ジェネラル・マネージャーは現場の最高責任者であり、球団オーナーに対し、チームの成績について責任を負う。監督やコーチ陣を採用して、体制づくりをするのも仕事だ。
また、選手との年棒交渉にもあたり、球団と選手のエージェントとの間で「数字」をまとめていく役割も持つ。つまりチームの現場の全責任を担う重要な職務なのだ。
30年間、野球界に身を置く
これまで圧倒的な男性社会であったメジャーリーグで、このジェネラル・マネージャーの座に上り詰めたのが、マイアミ・マーリンズのキム・アングだ。彼女は当年52歳のアジア系アメリカ人。シカゴ大学で公共政策を学び、1990年にメジャーリーグのシカゴ・ホワイトソックスでインターンとして働き始めた。
その後、ニューヨーク・ヤンキースやロサンゼルス・ドジャースなどでアシスタント・ジェネラルマネージャーなども務め、上部団体であるメジャーリーグ機構にも身を置いてきた。つまり30年間、ずっとアメリカの野球界で働いてきたのだ。

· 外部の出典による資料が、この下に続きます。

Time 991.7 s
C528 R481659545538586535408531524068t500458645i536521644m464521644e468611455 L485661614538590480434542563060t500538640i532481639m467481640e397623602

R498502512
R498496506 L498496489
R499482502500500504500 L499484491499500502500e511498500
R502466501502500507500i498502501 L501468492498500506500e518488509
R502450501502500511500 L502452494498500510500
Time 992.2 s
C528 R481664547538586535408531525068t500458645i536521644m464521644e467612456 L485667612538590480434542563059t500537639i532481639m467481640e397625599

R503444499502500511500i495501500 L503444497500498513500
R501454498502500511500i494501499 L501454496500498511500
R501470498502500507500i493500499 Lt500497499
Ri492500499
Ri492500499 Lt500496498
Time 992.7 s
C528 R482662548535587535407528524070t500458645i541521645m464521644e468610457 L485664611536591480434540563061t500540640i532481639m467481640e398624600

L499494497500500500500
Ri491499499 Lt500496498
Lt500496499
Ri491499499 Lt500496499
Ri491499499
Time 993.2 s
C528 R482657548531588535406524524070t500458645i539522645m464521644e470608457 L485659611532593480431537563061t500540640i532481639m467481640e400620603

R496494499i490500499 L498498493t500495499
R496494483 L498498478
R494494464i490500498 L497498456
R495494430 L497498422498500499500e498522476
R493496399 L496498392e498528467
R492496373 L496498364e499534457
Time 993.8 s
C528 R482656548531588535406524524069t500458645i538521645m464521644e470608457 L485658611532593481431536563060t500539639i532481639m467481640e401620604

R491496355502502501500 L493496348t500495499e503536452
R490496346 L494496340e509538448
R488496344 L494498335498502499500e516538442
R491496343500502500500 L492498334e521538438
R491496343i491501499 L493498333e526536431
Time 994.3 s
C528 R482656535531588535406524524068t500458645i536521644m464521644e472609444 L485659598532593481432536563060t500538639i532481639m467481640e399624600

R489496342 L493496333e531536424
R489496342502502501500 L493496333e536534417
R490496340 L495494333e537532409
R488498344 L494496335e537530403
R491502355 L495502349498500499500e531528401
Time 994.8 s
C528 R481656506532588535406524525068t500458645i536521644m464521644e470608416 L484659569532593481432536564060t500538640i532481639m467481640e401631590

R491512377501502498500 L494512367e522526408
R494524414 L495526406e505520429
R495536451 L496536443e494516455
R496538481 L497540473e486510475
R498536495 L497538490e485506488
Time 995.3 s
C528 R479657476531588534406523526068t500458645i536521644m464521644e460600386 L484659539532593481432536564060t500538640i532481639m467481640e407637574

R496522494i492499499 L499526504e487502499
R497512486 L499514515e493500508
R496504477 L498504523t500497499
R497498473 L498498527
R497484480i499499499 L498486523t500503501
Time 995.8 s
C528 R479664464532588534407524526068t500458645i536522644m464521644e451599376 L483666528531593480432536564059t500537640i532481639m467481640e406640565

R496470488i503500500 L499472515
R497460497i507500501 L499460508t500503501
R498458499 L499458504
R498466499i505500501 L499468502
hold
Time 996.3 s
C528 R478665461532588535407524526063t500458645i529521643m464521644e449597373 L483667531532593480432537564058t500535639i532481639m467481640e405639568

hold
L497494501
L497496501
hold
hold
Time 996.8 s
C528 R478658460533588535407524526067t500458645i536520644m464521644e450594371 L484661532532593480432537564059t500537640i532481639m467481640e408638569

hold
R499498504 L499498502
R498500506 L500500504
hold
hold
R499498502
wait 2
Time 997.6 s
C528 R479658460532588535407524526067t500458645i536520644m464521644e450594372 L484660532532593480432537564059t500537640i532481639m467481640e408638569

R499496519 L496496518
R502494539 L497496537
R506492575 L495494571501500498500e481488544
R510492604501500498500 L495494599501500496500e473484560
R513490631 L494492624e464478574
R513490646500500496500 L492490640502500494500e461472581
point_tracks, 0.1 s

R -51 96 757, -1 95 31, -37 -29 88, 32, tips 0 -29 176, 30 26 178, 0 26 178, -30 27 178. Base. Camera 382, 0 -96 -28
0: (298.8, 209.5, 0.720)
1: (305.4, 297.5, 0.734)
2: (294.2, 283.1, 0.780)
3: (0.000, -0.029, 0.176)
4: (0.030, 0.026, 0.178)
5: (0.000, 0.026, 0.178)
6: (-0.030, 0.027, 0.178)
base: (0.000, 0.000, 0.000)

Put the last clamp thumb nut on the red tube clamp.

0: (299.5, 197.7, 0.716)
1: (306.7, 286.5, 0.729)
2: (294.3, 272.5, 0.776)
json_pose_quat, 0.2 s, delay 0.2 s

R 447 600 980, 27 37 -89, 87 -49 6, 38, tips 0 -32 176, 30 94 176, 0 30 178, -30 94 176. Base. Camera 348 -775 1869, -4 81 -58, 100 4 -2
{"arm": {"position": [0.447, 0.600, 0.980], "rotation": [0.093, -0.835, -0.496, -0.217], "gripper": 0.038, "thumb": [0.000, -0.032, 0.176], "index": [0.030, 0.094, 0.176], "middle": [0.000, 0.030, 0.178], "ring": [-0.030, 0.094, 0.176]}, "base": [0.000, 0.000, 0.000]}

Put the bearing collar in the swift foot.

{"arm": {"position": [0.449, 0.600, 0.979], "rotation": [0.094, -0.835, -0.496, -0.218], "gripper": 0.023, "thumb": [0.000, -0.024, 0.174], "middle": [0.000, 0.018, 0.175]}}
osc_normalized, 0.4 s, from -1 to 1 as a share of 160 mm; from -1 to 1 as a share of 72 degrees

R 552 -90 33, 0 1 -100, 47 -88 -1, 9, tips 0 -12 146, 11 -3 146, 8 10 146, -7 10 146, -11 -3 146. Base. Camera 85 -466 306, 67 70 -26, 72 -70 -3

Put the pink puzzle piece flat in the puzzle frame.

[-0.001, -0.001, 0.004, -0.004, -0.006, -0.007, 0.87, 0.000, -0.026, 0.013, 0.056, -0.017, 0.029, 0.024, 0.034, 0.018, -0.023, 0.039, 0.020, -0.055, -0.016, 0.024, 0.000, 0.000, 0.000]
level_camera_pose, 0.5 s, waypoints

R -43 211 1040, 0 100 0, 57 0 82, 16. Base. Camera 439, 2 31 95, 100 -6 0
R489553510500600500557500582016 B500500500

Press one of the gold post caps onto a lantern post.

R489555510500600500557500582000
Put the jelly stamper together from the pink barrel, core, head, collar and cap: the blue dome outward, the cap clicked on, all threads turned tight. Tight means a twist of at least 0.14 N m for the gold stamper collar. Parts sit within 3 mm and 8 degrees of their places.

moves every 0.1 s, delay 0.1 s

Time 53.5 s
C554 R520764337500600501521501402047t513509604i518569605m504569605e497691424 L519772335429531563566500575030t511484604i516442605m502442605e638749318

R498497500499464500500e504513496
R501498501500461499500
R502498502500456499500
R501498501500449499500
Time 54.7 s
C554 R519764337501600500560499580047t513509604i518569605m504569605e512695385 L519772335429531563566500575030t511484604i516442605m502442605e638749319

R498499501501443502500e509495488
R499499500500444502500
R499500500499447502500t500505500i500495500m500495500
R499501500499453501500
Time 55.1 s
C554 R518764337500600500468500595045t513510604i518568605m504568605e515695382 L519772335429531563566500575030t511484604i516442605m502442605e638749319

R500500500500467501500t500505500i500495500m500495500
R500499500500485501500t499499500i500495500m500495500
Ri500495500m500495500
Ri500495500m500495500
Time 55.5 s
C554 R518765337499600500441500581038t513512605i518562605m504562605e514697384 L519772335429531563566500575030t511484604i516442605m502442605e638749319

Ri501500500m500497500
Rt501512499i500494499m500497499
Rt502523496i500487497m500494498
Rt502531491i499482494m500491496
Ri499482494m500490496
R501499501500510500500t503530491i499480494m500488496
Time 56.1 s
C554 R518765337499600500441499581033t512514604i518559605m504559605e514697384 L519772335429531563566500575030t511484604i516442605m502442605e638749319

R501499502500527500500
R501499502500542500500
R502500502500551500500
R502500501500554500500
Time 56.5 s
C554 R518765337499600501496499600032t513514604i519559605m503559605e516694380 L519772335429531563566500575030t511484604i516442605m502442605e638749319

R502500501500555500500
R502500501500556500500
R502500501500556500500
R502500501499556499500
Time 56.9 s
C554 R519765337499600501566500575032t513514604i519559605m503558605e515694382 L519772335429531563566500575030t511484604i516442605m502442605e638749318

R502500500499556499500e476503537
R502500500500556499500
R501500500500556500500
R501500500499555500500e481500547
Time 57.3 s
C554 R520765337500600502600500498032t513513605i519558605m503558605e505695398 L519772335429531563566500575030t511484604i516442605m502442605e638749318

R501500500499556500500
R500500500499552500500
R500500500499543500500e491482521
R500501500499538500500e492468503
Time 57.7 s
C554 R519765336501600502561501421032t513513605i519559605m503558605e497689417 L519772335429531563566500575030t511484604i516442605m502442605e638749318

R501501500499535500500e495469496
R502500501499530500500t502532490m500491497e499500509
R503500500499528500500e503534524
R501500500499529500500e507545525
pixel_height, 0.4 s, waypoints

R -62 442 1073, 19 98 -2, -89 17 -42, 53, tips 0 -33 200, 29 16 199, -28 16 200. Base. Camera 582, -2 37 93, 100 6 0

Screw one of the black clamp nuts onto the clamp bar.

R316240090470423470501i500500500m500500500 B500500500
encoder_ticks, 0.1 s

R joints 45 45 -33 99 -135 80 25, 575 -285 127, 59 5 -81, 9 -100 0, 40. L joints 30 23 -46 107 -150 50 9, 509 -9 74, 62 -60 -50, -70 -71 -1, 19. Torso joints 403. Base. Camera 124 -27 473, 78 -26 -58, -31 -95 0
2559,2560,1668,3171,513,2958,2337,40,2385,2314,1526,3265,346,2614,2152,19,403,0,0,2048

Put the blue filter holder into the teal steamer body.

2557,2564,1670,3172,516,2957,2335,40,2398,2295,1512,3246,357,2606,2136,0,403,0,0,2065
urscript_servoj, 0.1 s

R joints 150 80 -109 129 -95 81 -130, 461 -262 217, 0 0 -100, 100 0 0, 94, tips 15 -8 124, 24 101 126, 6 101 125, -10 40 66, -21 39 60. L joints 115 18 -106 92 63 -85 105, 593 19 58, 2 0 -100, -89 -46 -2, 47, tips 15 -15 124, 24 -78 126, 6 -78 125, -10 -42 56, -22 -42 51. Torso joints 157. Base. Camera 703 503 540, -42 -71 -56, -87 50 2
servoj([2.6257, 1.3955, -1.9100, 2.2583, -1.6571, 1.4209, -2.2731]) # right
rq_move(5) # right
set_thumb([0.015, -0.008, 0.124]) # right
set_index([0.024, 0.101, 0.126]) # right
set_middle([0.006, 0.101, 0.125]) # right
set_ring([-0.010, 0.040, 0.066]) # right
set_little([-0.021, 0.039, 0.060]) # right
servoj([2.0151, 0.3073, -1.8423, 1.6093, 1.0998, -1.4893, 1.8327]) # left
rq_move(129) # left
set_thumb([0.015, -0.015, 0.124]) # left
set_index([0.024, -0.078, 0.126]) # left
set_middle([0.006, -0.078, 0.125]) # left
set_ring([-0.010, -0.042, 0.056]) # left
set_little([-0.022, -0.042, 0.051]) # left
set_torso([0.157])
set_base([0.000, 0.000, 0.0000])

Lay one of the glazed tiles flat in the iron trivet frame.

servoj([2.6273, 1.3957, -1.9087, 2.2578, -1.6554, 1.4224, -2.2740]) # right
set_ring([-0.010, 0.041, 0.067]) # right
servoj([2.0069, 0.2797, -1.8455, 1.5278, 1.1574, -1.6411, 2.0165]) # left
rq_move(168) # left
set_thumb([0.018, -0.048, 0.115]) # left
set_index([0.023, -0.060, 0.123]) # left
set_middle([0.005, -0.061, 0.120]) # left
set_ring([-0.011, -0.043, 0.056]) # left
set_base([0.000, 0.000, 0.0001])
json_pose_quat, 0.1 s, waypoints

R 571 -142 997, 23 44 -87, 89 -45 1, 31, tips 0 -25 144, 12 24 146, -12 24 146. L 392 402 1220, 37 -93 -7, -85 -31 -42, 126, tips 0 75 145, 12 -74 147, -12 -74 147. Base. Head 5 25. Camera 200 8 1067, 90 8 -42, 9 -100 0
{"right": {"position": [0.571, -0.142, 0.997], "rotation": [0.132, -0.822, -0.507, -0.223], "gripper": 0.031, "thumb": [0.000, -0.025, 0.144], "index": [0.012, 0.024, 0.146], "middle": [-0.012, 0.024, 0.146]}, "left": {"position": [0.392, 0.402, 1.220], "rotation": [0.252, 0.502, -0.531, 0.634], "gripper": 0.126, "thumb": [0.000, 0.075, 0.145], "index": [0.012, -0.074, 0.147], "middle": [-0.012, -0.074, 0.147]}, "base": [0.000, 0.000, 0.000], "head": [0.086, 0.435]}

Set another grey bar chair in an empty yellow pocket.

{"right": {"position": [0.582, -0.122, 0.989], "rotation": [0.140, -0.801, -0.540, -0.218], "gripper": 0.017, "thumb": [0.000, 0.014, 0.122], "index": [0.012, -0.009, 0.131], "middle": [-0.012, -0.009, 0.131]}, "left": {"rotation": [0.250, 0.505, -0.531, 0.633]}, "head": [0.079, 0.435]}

そのうち21年をメジャーリーグのチームで職を得ていたが、その間、3度のワールドシリーズ優勝も経験している。
マリーンズは、2017年からニューヨーク・ヤンキースの伝説のプレイヤー、デレク・ジーターが最高経営責任者(CEO)を務めているチームだが、アングは1998年から2001年の間、ヤンキースで彼と「職場」を共にしている。そのこともあってか、アングがジェネラル・マネージャーとなったのは、けっして話題づくりなどではなく、彼女の豊富な現場経験が、ジーターCEOに認められたからかもしれない。
従来、ジェネラル・マネージャーというのはオーナー側に近く、彼らに代わって球団のすべてのことを決めることが多かった。しかし、21世紀に入ってから、球団の「投資効率改善」の経営的側面と、現場での「成績改善」とのあいだに一線を画した方がいいとのトレンドが生まれ、ジェネラル・マネージャーの上に、「プレジデント・オブ・オペレーションズ」という経営職階の新ポジションをつくり、経営と現場の分離を進めることでチーム力の強化を図っている。
実際、2019年のメジャーリーグの名鑑では、30チームのうち12チームに、「プレジデント・オブ・オペレーションズ」という肩書が見られる。その意味で、まさに選手出身のCEOであるジーターが、現場の最高責任者に選んだのが、アシスタント・ジェネラル・マネージャーとしても活躍し、誰よりもチームというものを熟知していたアングということになる。